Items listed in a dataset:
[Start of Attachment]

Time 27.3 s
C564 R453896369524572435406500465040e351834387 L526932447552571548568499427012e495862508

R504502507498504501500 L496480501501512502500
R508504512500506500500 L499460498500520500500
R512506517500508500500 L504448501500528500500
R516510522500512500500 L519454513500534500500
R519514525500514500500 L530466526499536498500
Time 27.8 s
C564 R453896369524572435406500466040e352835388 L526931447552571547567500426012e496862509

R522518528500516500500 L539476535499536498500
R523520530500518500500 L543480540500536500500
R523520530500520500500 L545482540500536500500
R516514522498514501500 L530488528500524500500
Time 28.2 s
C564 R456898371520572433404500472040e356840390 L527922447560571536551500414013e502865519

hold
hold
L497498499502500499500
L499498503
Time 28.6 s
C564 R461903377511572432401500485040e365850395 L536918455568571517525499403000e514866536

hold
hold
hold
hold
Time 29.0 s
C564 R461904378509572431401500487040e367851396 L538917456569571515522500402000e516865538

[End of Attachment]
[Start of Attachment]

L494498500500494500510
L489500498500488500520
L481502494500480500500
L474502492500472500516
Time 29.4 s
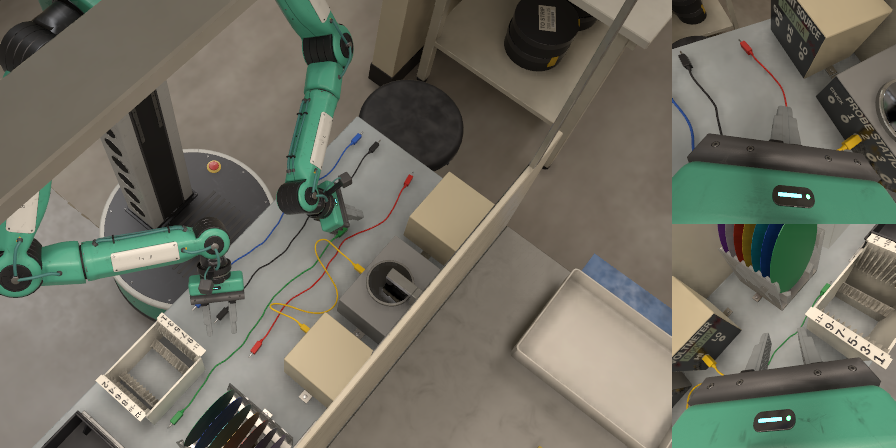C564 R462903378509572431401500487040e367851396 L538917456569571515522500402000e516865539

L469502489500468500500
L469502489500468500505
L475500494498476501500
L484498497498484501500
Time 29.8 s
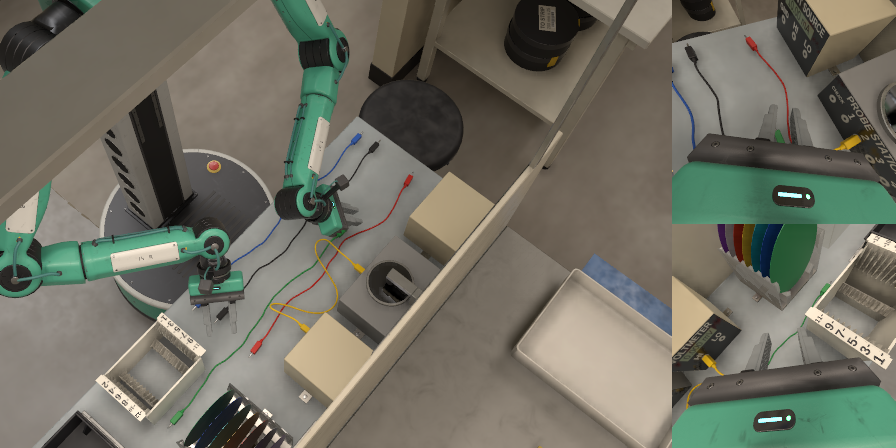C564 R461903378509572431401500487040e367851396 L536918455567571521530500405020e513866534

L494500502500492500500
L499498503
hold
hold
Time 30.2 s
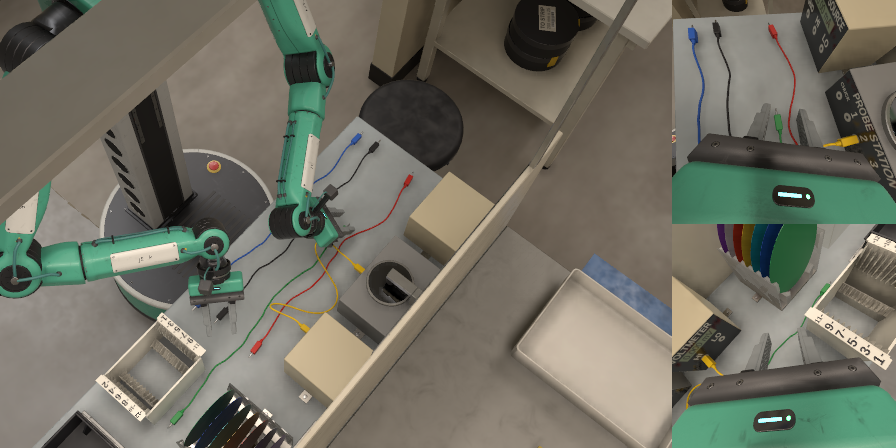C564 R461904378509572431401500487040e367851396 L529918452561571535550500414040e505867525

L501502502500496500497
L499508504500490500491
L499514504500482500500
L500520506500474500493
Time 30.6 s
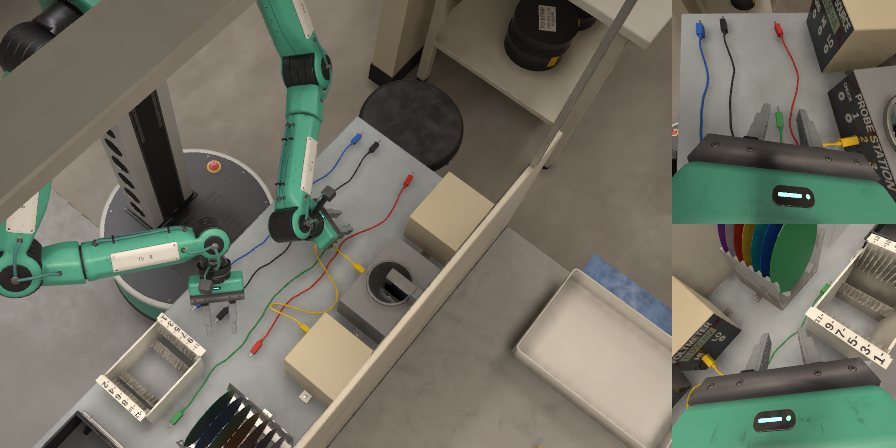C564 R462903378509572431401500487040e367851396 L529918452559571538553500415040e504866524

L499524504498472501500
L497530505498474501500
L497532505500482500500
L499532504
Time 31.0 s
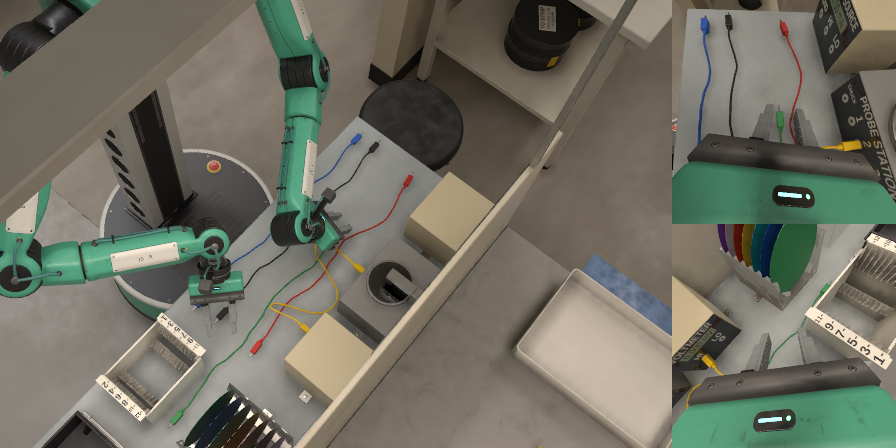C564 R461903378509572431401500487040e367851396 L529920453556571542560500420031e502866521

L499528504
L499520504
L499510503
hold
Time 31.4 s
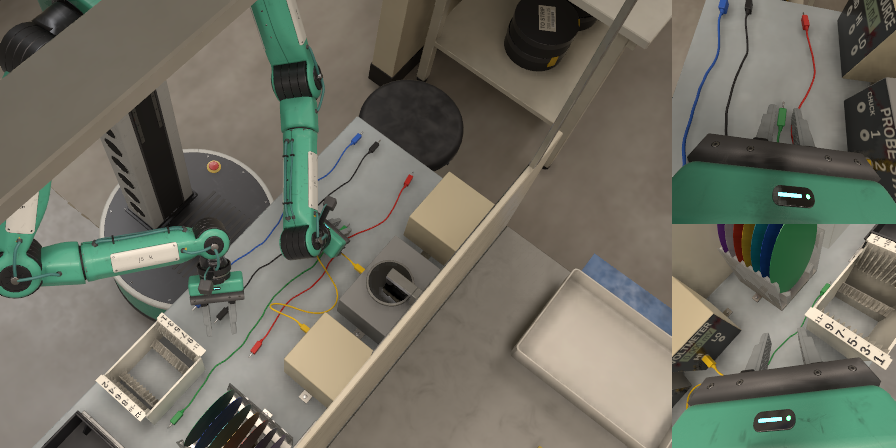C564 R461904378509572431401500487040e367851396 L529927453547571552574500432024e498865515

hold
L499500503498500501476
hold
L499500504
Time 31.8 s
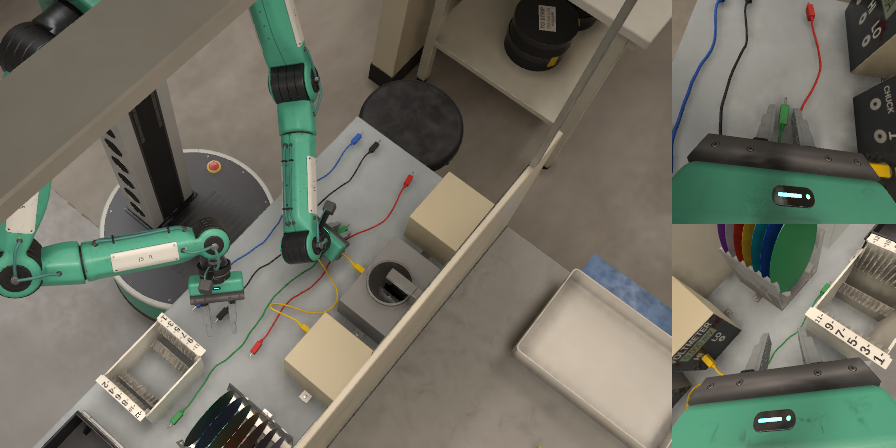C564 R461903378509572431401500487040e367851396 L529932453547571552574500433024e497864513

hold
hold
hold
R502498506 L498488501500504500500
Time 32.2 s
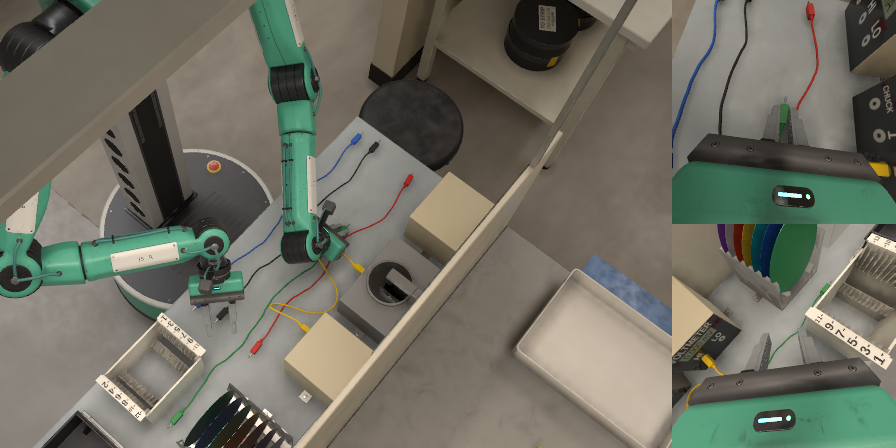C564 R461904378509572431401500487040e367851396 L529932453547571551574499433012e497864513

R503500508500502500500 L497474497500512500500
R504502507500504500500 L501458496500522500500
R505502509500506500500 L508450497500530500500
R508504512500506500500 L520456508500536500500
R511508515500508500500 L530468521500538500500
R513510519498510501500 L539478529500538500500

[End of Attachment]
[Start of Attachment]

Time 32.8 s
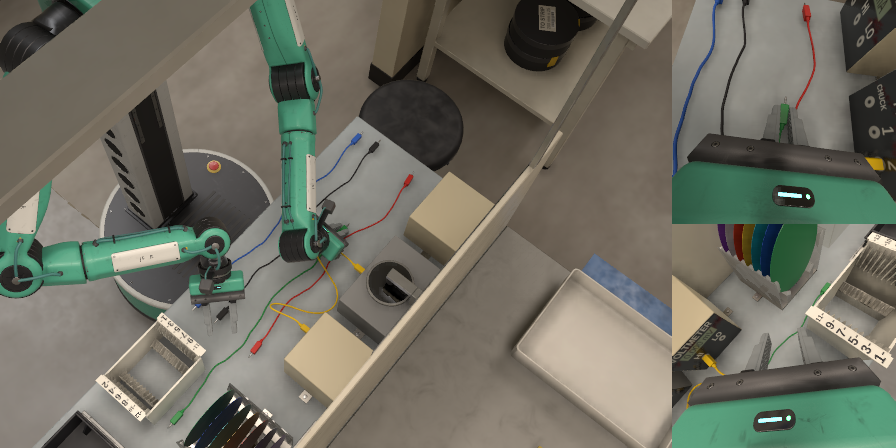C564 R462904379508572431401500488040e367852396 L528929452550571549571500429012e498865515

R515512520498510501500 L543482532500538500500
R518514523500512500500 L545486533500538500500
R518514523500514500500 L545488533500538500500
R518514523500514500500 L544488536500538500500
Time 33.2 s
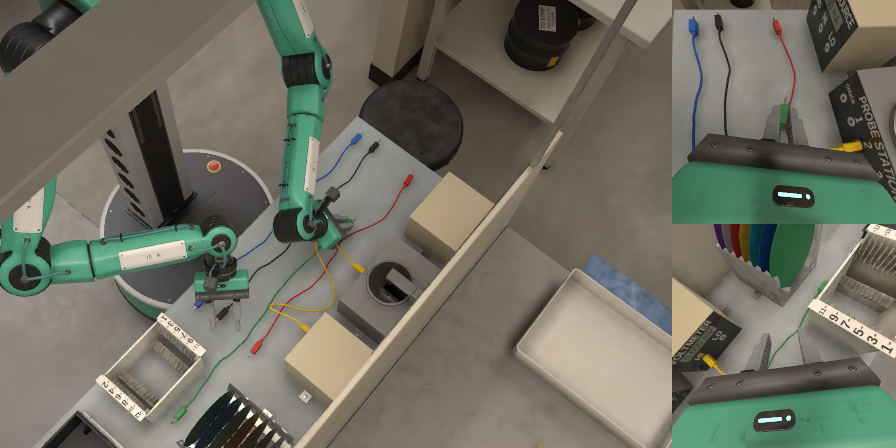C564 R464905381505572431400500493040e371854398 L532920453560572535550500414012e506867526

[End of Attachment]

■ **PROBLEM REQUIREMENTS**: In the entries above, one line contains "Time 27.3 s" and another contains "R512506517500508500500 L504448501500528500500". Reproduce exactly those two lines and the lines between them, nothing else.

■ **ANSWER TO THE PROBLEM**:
Time 27.3 s
C564 R453896369524572435406500465040e351834387 L526932447552571548568499427012e495862508

R504502507498504501500 L496480501501512502500
R508504512500506500500 L499460498500520500500
R512506517500508500500 L504448501500528500500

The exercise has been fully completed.